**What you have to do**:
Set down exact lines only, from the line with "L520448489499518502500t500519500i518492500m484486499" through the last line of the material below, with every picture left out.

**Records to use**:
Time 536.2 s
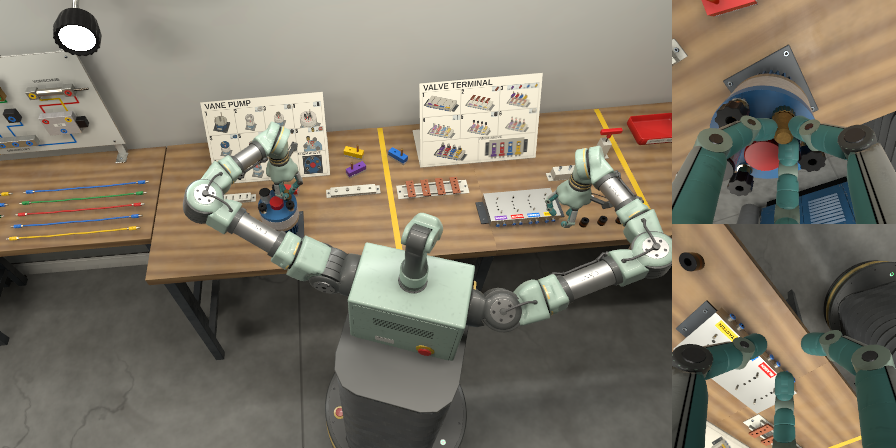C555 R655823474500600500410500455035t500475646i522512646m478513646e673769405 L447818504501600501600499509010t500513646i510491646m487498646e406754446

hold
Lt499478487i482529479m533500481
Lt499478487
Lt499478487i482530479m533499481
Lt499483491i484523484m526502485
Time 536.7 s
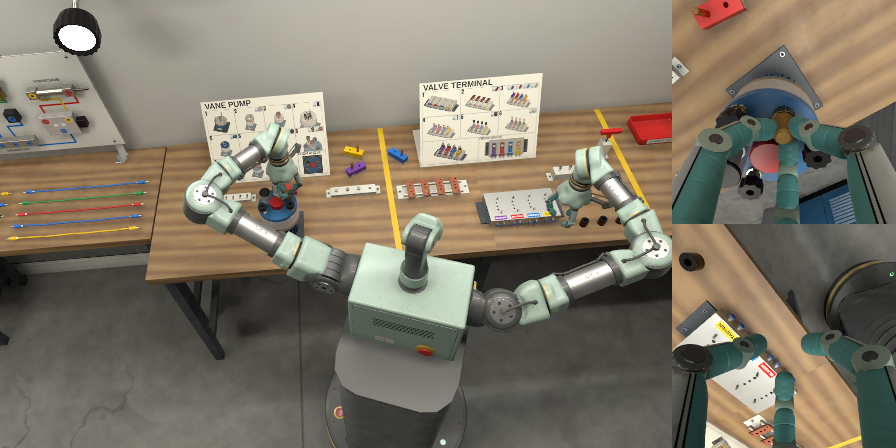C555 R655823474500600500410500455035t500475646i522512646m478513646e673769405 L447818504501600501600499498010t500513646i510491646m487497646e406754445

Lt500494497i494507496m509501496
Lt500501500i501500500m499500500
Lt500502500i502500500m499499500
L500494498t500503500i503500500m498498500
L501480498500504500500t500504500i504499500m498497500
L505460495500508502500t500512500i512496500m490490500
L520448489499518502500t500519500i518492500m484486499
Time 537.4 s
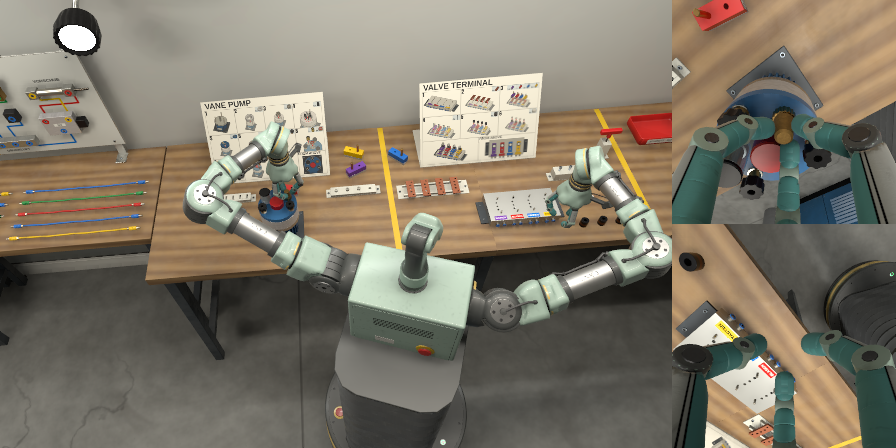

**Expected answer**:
L520448489499518502500t500519500i518492500m484486499
Time 537.4 s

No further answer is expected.